Caravaggio: Always a pleasure to read your work. But you are being rather hard on the doubters here. 'Unconscious knowledge' is necessarily hard to interrogate.
M: hadn't intended to be too hard on anybody. I was pleased that Moonbogg liked what I said. I agree that unconscious knowledge is hard but I think it's real. The right hand doesn't know what the left hand is doing, is, I think, one way that truth gets expressed.
C: As a non-believer the most irritating assumption I have to deal with is the belief, by believers, that I am a shoddy moral relativist, not properly nailed-down, should a storm flap the awning.

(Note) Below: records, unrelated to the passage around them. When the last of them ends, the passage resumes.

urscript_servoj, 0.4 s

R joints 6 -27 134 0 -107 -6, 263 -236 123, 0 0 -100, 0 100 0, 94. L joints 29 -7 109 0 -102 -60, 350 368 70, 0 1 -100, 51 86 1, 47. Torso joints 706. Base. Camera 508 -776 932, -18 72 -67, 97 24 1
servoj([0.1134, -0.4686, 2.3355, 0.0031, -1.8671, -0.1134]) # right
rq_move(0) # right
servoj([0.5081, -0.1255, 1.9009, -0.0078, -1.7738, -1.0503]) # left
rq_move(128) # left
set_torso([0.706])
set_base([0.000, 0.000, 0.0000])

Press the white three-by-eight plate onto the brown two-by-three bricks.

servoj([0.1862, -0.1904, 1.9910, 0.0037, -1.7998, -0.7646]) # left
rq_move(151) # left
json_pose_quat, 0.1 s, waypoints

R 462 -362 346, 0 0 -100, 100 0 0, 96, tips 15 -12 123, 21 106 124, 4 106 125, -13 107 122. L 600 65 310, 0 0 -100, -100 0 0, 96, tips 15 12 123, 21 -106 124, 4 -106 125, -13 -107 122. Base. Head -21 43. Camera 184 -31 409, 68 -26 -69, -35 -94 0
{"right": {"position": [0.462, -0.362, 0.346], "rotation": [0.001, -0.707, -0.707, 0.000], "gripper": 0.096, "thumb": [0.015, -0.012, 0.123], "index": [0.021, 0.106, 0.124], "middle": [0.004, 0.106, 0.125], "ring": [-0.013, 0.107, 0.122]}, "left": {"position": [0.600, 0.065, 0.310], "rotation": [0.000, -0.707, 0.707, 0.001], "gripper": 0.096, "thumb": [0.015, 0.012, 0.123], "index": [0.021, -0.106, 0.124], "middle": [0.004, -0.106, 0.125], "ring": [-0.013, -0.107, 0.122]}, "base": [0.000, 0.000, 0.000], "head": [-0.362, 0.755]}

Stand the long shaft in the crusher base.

My morality is actually pretty solid and of the "Protestant ethic" (work hard, help the weak, fight the bully)variety. In earlier exchanges we have agreed about the nature of, and need for, goodness. Likewise honesty. Love, too, yep I can go with that.
My question is this, is the God you believe in, reducible to the values I believe in? In other words, am I "godly" in your terms?
M: The problem, it seems to me, is that we can't accept how Godly we are. I think Jesus died on the cross in order to tell us. He gave his life so we might awaken. We have all been forgiven, but we don't all believe it.
C: If your answer is "yes" and I so hope it is, then your God has little in common with a vengeful Yahweh or Allah, it seems? ( I am thinking of the bossy God of Deuteronomy).
Is your God an interventionist, resurrecting, censorious, life-ever-after creator God of the Southern Baptist stripe or is he 'just love'?
M: it is only fitting I guess that a nobody like me would have just a nobody special God. Just love, as you say.